I would like to train a classifier on an RDD[LabeledPoint] using only a subset of the features in each LabeledPoint (both to quickly adjust the model, and to include items in each LabeledPoint such as IDs or evaluation metrics that are not features). I have searched the documentation and cannot find a way to specify which columns should be included or ignored. Code is below, am using Spark and MLLib 1.3.1, Scala 2.10.4.
If specific feature exclusion is not possible, it would still be helpful to include an ID with each data point that is ignored during training.
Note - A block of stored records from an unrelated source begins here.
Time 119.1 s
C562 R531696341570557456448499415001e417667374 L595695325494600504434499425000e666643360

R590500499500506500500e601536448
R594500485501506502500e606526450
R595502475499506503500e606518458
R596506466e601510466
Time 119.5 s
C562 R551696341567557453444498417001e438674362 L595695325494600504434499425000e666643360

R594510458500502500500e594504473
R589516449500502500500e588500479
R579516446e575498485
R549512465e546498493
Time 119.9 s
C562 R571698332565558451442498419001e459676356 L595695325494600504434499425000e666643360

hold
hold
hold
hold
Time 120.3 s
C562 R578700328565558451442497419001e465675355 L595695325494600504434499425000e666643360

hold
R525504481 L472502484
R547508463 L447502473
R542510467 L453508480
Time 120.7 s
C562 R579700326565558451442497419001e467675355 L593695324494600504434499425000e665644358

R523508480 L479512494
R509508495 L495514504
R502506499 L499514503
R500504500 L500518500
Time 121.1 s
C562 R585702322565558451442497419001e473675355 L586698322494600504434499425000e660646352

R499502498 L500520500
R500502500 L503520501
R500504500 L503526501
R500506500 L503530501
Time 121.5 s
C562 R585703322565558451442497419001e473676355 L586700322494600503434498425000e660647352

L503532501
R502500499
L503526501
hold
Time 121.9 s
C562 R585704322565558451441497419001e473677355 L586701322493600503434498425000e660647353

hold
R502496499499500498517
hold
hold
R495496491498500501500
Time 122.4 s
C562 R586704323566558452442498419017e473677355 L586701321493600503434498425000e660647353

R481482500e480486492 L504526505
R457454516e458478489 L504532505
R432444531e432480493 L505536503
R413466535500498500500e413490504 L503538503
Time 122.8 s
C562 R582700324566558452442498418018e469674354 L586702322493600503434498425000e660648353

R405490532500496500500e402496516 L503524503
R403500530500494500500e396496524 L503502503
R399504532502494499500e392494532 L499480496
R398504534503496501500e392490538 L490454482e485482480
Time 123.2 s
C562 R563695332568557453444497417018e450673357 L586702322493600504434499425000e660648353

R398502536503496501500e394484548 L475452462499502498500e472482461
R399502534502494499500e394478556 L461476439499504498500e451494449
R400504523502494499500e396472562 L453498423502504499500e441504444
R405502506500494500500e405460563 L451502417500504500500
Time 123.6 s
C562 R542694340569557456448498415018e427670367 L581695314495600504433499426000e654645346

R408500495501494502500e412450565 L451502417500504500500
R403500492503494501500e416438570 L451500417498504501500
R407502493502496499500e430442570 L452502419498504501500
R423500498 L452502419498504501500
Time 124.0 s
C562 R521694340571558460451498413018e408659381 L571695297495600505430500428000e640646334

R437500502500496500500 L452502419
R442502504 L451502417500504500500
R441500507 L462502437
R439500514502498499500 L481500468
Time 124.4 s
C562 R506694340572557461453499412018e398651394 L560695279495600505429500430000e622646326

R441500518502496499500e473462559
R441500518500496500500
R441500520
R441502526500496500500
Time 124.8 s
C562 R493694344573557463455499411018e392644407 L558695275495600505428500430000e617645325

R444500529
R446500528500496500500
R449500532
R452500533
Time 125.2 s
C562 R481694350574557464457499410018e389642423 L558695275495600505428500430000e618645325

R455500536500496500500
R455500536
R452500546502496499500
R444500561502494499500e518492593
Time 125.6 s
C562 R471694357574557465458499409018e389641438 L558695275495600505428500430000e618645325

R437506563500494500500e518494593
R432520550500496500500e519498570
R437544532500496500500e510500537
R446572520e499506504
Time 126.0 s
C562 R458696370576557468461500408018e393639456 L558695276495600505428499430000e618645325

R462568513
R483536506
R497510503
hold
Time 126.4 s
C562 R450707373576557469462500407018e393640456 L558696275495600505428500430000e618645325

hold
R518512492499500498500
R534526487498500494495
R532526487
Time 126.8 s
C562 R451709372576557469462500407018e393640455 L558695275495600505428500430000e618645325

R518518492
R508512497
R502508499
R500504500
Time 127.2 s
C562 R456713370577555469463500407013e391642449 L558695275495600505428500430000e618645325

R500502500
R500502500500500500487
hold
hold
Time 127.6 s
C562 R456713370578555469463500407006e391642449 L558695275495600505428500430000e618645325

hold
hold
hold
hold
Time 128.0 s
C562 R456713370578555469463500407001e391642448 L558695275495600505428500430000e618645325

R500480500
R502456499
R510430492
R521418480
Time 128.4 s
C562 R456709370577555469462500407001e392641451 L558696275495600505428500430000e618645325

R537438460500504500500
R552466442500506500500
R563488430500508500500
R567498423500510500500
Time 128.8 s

Any help is appreciated!
val numClasses = 2
val categoricalFeaturesInfo = Map[Int, Int](5 -> 2)
val numTrees = 100
val featureSubsetStrategy = "auto"
val impurity = "gini"
val maxDepth = 6
val maxBins = 20
val model = RandomForest.trainClassifier(trainingData, numClasses, categoricalFeaturesInfo, numTrees, featureSubsetStrategy, impurity, maxDepth, maxBins)
Do you want to select subset of features one before building the model or you want to have some custom strategy for RandomForest classifier to use between iterations?
If it is the first case - you can transform trainingData with map transformation before building the model.
See feature selection section in MLlib - Feature Extraction and Transformation for examples of feature selection.